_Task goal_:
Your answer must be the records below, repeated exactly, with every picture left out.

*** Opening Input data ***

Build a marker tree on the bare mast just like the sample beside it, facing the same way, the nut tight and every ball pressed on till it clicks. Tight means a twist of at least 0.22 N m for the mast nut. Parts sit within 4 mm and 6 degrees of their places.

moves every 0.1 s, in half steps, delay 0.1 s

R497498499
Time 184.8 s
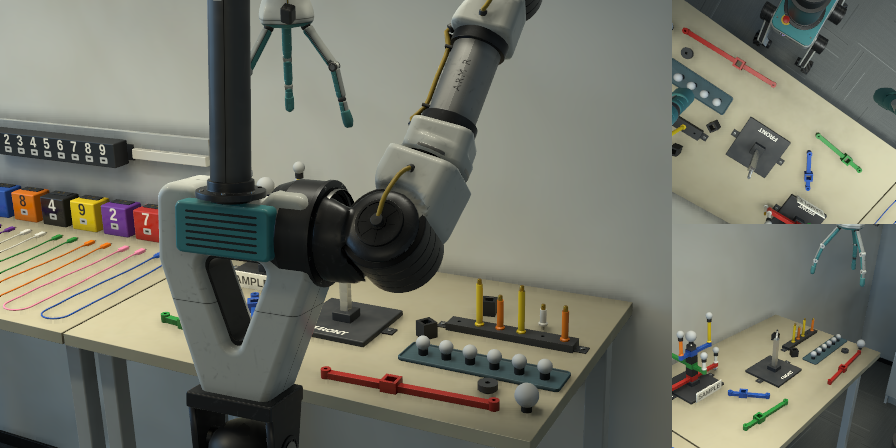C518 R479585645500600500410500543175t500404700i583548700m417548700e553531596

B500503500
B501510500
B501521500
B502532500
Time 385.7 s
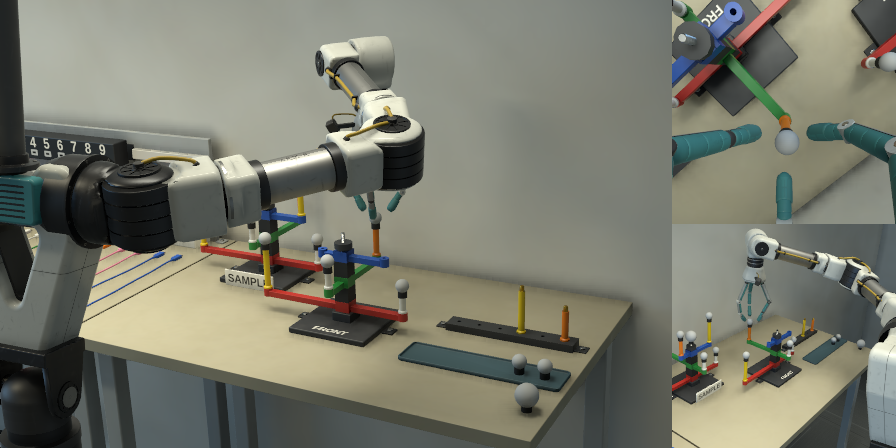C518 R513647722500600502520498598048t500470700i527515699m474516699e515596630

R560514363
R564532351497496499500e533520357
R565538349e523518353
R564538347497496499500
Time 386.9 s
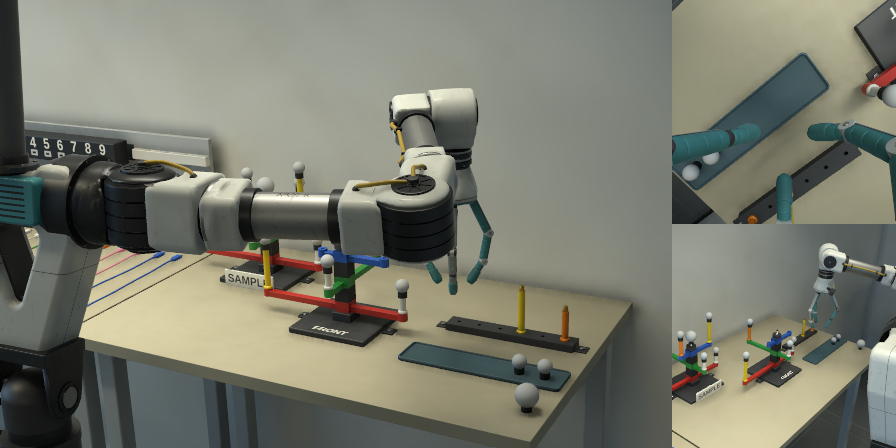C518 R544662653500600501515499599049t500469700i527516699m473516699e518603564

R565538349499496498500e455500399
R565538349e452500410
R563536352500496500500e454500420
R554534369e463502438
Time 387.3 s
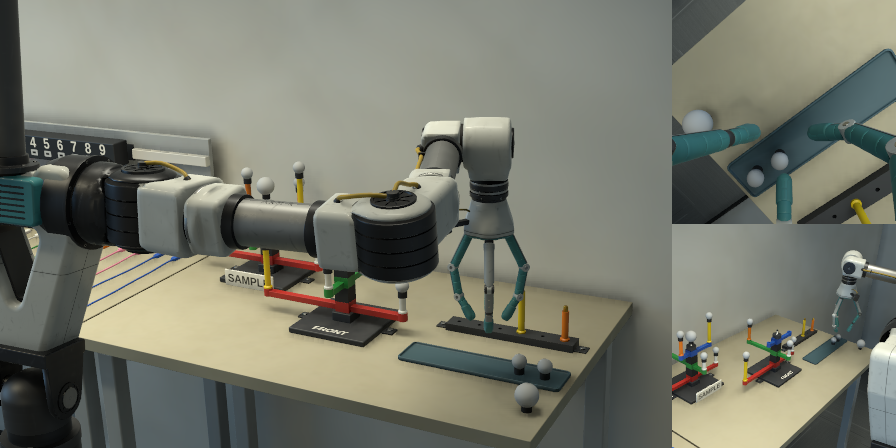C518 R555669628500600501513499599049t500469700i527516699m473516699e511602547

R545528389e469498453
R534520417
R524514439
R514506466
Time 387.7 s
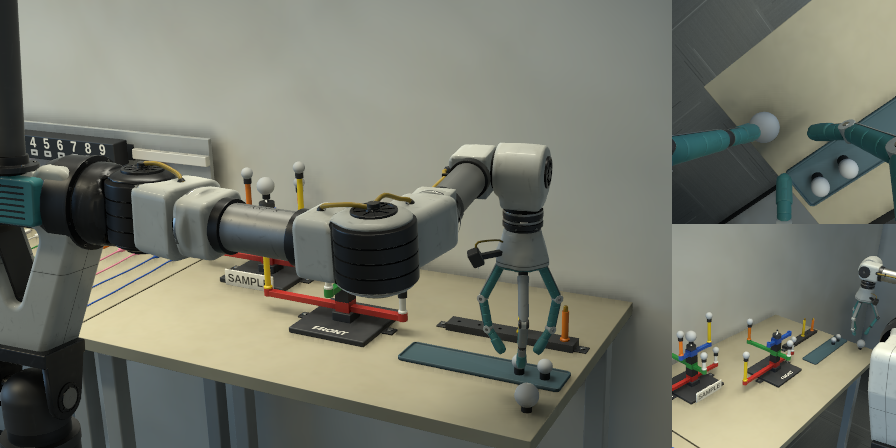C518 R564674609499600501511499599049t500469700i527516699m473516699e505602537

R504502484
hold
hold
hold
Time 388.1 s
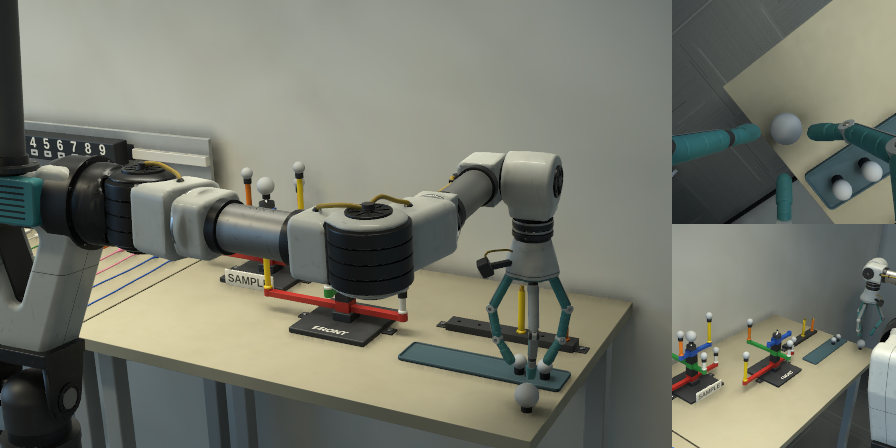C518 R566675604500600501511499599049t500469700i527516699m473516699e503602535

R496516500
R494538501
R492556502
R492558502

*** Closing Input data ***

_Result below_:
Build a marker tree on the bare mast just like the sample beside it, facing the same way, the nut tight and every ball pressed on till it clicks. Tight means a twist of at least 0.22 N m for the mast nut. Parts sit within 4 mm and 6 degrees of their places.

moves every 0.1 s, in half steps, delay 0.1 s

R497498499
Time 184.8 s
C518 R479585645500600500410500543175t500404700i583548700m417548700e553531596

B500503500
B501510500
B501521500
B502532500
Time 385.7 s
C518 R513647722500600502520498598048t500470700i527515699m474516699e515596630

R560514363
R564532351497496499500e533520357
R565538349e523518353
R564538347497496499500
Time 386.9 s
C518 R544662653500600501515499599049t500469700i527516699m473516699e518603564

R565538349499496498500e455500399
R565538349e452500410
R563536352500496500500e454500420
R554534369e463502438
Time 387.3 s
C518 R555669628500600501513499599049t500469700i527516699m473516699e511602547

R545528389e469498453
R534520417
R524514439
R514506466
Time 387.7 s
C518 R564674609499600501511499599049t500469700i527516699m473516699e505602537

R504502484
hold
hold
hold
Time 388.1 s
C518 R566675604500600501511499599049t500469700i527516699m473516699e503602535

R496516500
R494538501
R492556502
R492558502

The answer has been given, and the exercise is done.